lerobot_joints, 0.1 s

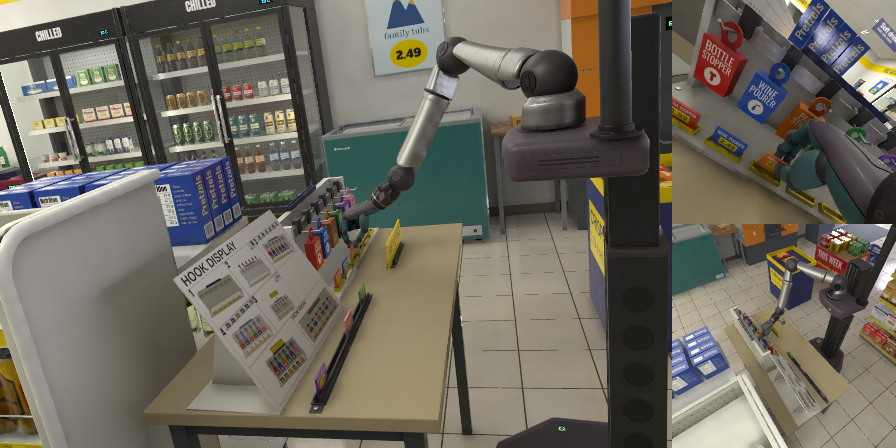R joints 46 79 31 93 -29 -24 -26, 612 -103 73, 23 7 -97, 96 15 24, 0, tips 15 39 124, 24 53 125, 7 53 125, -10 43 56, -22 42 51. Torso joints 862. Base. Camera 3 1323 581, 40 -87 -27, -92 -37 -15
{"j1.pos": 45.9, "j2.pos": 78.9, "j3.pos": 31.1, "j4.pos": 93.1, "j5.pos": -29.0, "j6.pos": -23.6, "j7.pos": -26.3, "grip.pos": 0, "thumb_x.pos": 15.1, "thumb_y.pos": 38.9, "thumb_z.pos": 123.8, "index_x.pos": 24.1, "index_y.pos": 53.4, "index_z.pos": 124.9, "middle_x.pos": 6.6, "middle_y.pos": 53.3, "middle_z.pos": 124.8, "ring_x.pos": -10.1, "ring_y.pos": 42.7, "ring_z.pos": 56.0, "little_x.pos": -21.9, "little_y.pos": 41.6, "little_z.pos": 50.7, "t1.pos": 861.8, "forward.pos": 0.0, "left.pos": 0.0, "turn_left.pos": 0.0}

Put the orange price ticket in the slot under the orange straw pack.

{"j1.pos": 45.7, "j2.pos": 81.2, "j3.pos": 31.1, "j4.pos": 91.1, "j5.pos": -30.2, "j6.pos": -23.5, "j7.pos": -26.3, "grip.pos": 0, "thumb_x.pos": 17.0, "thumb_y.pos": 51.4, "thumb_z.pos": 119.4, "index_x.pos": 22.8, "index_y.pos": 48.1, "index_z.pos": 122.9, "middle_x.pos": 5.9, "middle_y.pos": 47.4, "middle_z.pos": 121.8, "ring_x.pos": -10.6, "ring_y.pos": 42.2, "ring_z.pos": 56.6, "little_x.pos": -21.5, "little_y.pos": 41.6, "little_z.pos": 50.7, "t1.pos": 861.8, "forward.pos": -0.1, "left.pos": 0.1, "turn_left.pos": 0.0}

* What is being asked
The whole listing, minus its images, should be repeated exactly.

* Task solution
lerobot_joints, 0.1 s

R joints 46 79 31 93 -29 -24 -26, 612 -103 73, 23 7 -97, 96 15 24, 0, tips 15 39 124, 24 53 125, 7 53 125, -10 43 56, -22 42 51. Torso joints 862. Base. Camera 3 1323 581, 40 -87 -27, -92 -37 -15
{"j1.pos": 45.9, "j2.pos": 78.9, "j3.pos": 31.1, "j4.pos": 93.1, "j5.pos": -29.0, "j6.pos": -23.6, "j7.pos": -26.3, "grip.pos": 0, "thumb_x.pos": 15.1, "thumb_y.pos": 38.9, "thumb_z.pos": 123.8, "index_x.pos": 24.1, "index_y.pos": 53.4, "index_z.pos": 124.9, "middle_x.pos": 6.6, "middle_y.pos": 53.3, "middle_z.pos": 124.8, "ring_x.pos": -10.1, "ring_y.pos": 42.7, "ring_z.pos": 56.0, "little_x.pos": -21.9, "little_y.pos": 41.6, "little_z.pos": 50.7, "t1.pos": 861.8, "forward.pos": 0.0, "left.pos": 0.0, "turn_left.pos": 0.0}

Put the orange price ticket in the slot under the orange straw pack.

{"j1.pos": 45.7, "j2.pos": 81.2, "j3.pos": 31.1, "j4.pos": 91.1, "j5.pos": -30.2, "j6.pos": -23.5, "j7.pos": -26.3, "grip.pos": 0, "thumb_x.pos": 17.0, "thumb_y.pos": 51.4, "thumb_z.pos": 119.4, "index_x.pos": 22.8, "index_y.pos": 48.1, "index_z.pos": 122.9, "middle_x.pos": 5.9, "middle_y.pos": 47.4, "middle_z.pos": 121.8, "ring_x.pos": -10.6, "ring_y.pos": 42.2, "ring_z.pos": 56.6, "little_x.pos": -21.5, "little_y.pos": 41.6, "little_z.pos": 50.7, "t1.pos": 861.8, "forward.pos": -0.1, "left.pos": 0.1, "turn_left.pos": 0.0}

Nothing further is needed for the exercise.